Listening to rural voices when it comes to agriculture in west central Minnesota
WILLMAR — Farmers from a half-dozen counties met Monday in Willmar to discuss their concerns about high health insurance costs, how federal renewable fuel standard waivers for oil refineries could hurt Minnesota's ethanol industry, what may be in a new federal farm bill and preventing farmer suicides in the wake of a poor ag economy.
As part of the "rural voices" discussion sponsored by the Minnesota Farmers Union, they also expressed concerns about the state issuing fines for farmers who are out of compliance with the buffer law, the need for good roads and broadband internet service, and regulations for chronic wasting disease in wild deer that could affect elk farmers.
The wide range of topics represented "powerful" concerns by farmers, said Bruce Miller, outreach director for the Farmers Union.
Miller promised the farmers that issues important to them will be included in a report to the Legislature. "We want them to know what our people are thinking," he said.
Staff from the offices of U.S. Sen. Amy Klobuchar and U.S. Rep. Collin Peterson said they would take the message farmers delivered in Willmar back to their bosses in Washington, D.C.
Much of the discussion hinged on issues that could affect farmers' bottom line.
The farm economy is on a financial tightrope and there's concern that talk of trade wars that target farm commodities and a federal farm bill that's stalled in Congress could cause some farmers to lose their small toehold.
"This is probably the second worst farm crisis that I've seen," said Harmon Wilts, drawing comparisons to the farm crisis of the early 1980s.
Wilts, who farms near Kerkhoven, said the high cost of health care makes it difficult for young people to start a career in farming and that changes in the federal renewable fuels standard could make it difficult for farmers to stay farming.
Hardship waivers from the Environmental Protection Agency would give some refineries — including one of the largest in the country — an exemption from blending petroleum with ethanol.

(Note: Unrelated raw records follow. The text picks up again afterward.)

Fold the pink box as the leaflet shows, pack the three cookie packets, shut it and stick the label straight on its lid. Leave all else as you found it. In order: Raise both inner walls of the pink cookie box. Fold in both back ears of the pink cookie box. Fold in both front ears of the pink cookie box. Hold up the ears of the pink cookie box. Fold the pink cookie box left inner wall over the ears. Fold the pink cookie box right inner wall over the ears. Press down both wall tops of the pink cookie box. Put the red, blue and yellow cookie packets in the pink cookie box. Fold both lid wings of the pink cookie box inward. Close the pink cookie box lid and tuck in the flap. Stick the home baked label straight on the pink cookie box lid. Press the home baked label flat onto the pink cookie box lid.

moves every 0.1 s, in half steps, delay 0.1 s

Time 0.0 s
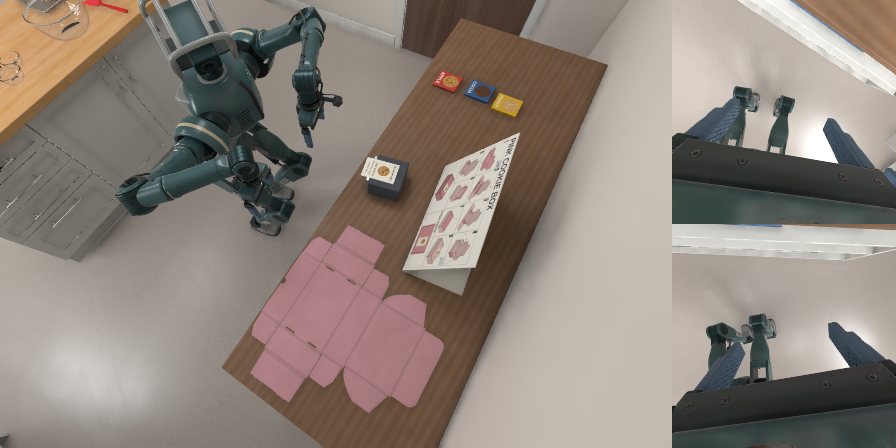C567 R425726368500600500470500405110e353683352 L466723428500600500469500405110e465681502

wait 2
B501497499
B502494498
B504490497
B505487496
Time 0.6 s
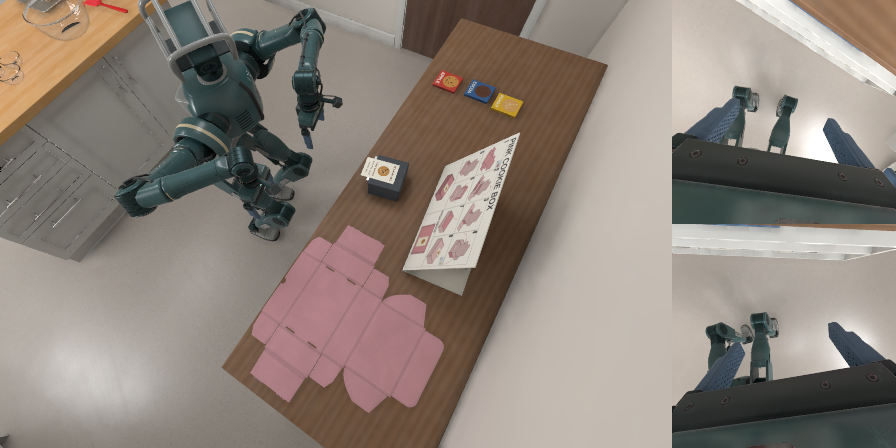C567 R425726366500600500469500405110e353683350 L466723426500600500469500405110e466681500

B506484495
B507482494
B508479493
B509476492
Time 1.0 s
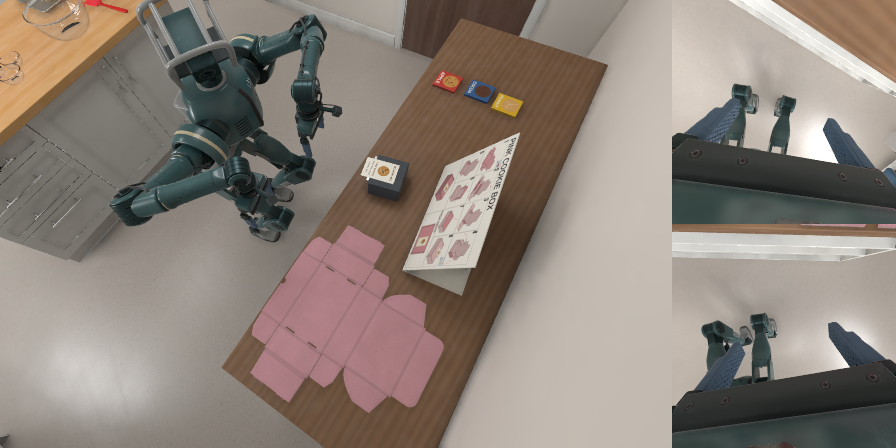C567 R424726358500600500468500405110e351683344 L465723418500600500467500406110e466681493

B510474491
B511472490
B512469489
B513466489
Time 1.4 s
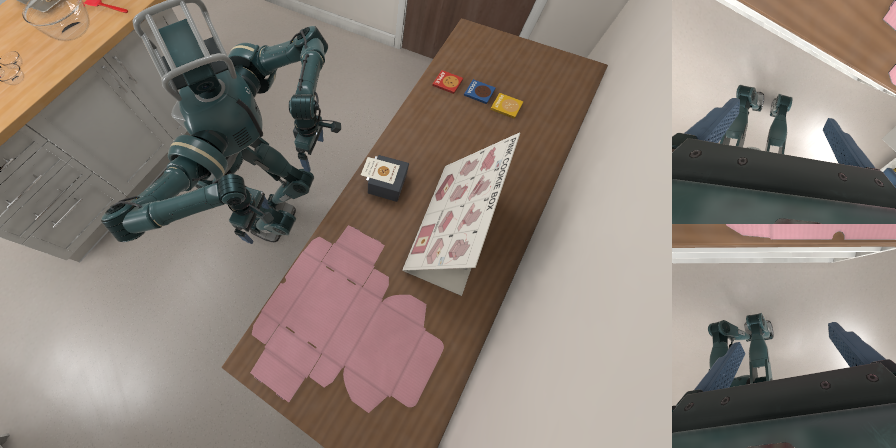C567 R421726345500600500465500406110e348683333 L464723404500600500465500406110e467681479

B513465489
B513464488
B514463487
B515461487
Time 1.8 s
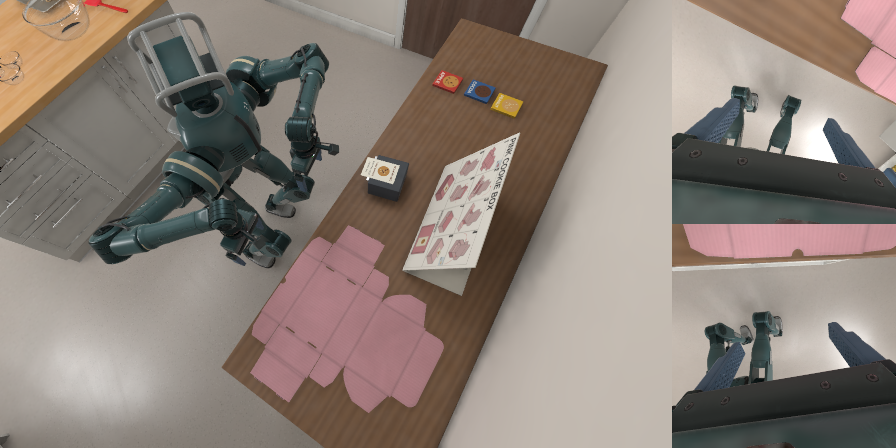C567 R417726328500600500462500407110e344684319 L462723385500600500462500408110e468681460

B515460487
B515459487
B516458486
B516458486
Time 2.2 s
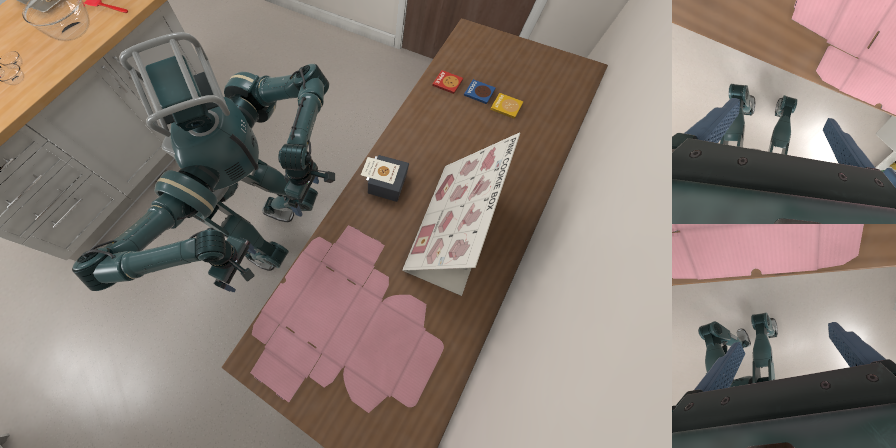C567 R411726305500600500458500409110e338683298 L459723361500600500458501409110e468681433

The move has come under fire from many farm groups who are concerned the demand for ethanol will decline, yet another blow to low corn prices.
Wilts said having successful ethanol plants in rural Minnesota could mean the difference between "survival or not" for farmers.

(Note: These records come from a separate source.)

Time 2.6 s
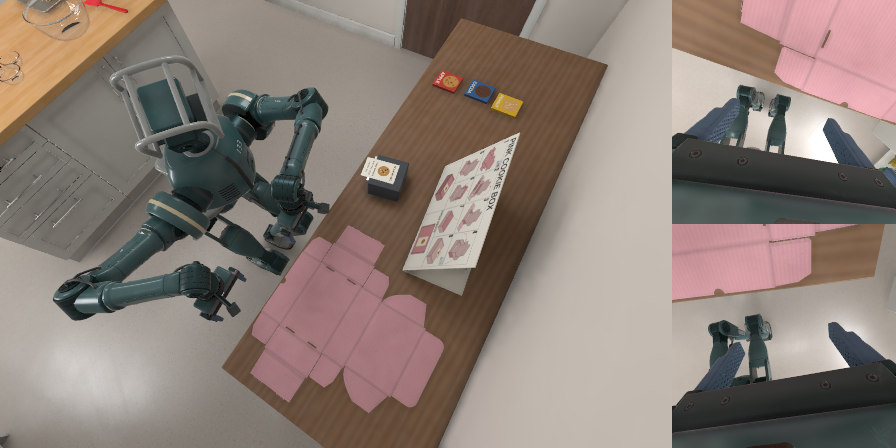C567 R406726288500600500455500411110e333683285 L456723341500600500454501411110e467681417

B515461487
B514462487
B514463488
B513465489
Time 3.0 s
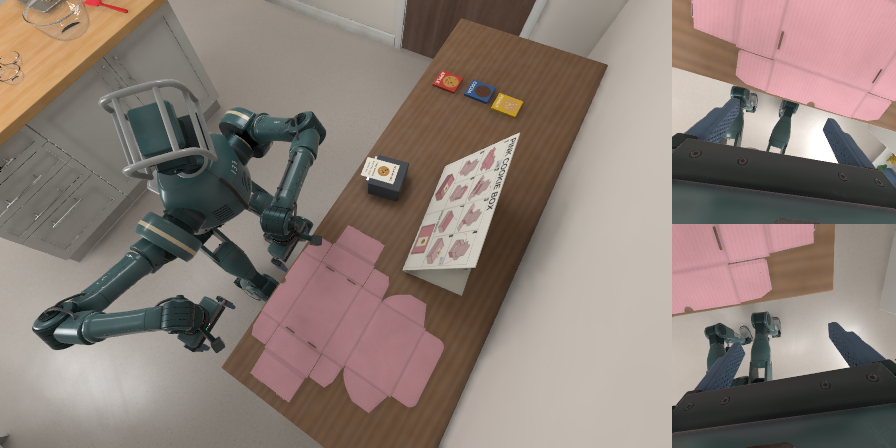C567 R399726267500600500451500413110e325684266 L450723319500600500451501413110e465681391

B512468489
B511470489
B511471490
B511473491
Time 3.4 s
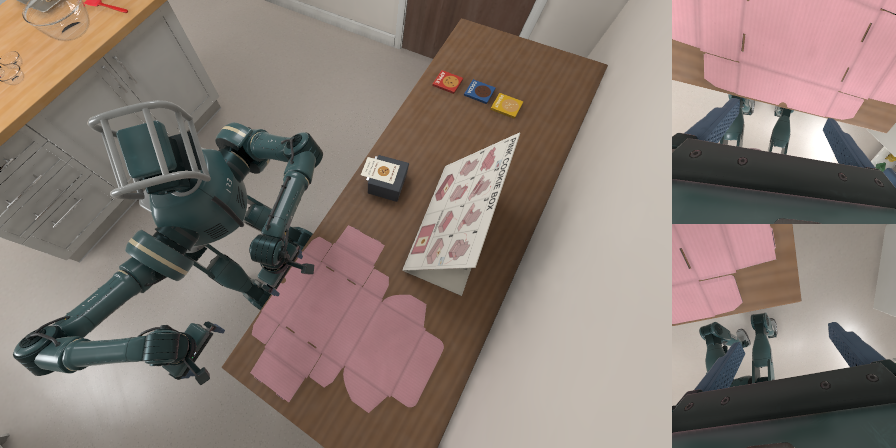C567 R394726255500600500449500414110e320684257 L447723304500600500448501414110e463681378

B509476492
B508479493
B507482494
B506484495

Economic stress on farmers has also made the issue of mental health services a big topic in ag circles.
One individual said some dairy farmers in Wisconsin get suicide prevention information and telephone numbers along with their milk checks.

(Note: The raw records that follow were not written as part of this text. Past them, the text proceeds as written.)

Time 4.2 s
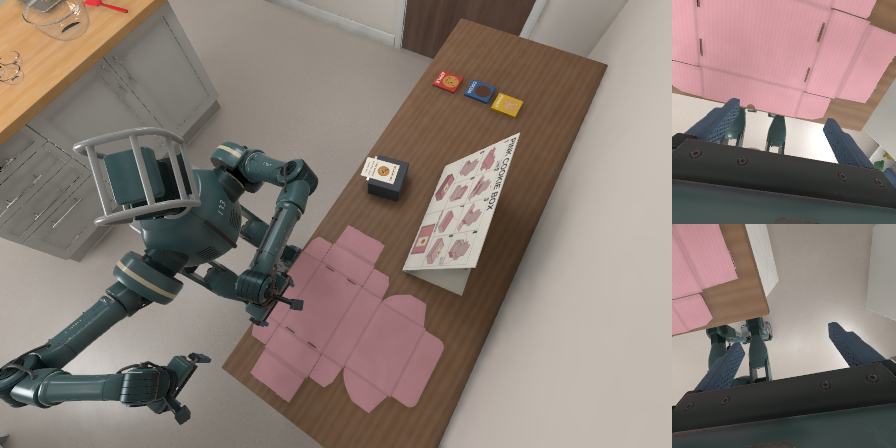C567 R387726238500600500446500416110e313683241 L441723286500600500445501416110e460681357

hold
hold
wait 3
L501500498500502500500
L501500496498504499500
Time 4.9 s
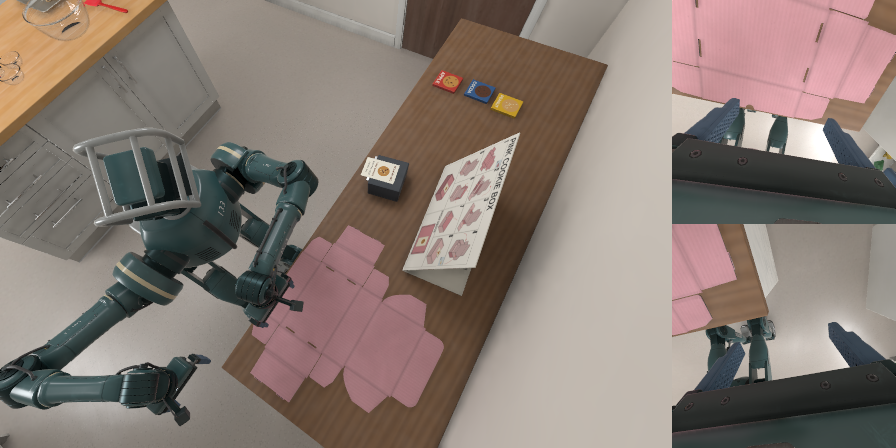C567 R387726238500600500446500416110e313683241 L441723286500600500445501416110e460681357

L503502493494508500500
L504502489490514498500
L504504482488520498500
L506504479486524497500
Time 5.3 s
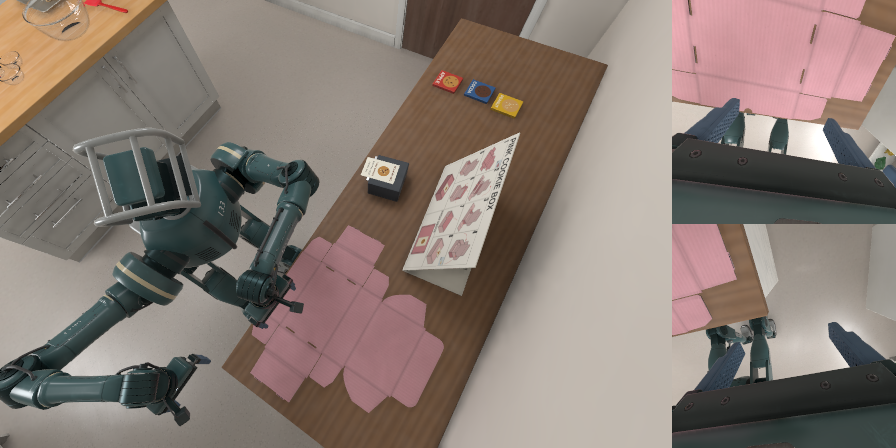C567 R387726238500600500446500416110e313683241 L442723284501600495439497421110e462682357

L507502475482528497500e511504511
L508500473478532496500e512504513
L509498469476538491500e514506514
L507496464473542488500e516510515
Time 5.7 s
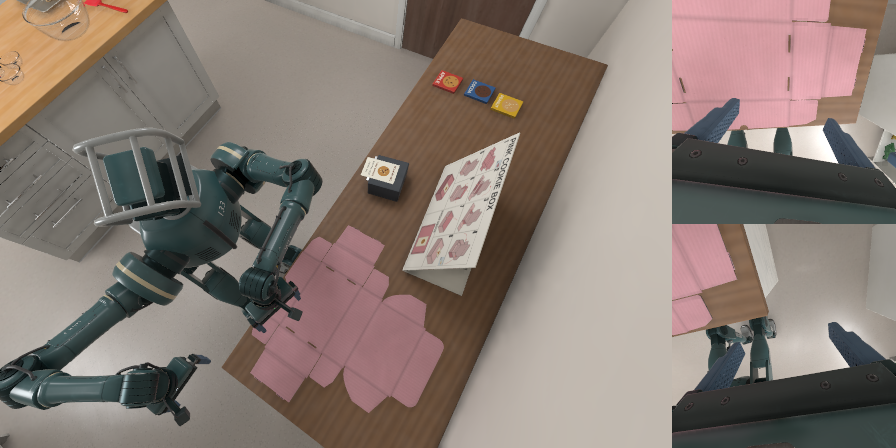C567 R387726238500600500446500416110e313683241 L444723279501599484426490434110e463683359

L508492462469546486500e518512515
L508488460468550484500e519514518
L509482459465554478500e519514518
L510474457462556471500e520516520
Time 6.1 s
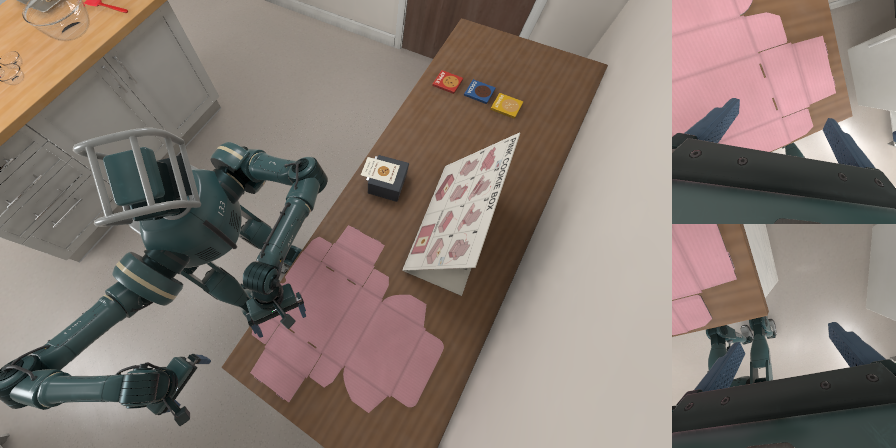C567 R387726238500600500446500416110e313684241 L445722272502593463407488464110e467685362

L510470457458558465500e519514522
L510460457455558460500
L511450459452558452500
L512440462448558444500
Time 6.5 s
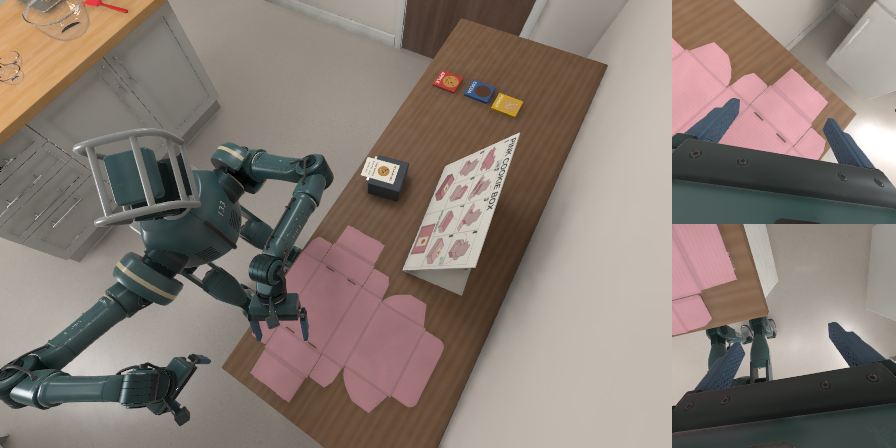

That wouldn't be happening if commodity prices were higher and health care more affordable, said Paul Molenaar, a Kandiyohi County farmer.
Grant Herfindahl, who used to work for the U.S. Department of Agriculture Farm Service Agency in Swift County and later led the state office, stressed the need for a strong farm bill to keep farms viable with an array of services that go well beyond direct payments.
The federal farm program "saved us in the '50s. It saved us in the '70s. It saved us in the '80s and we need it today," Herfindahl said.
The current farm bill expires in September and talks in Congress have stalled, in part, because of proposed changes to the Supplemental Nutrition Assistance Program that is a major part of the farm bill.
Gary Wertish, president of the Minnesota Farmers Union, said he is "not optimistic" about a new farm bill being completed by September and expects the current one will be extended.
The farm bill is about 2 percent of the entire federal budget, Wertish said, yet cuts are being proposed for many USDA programs that directly affect farmers.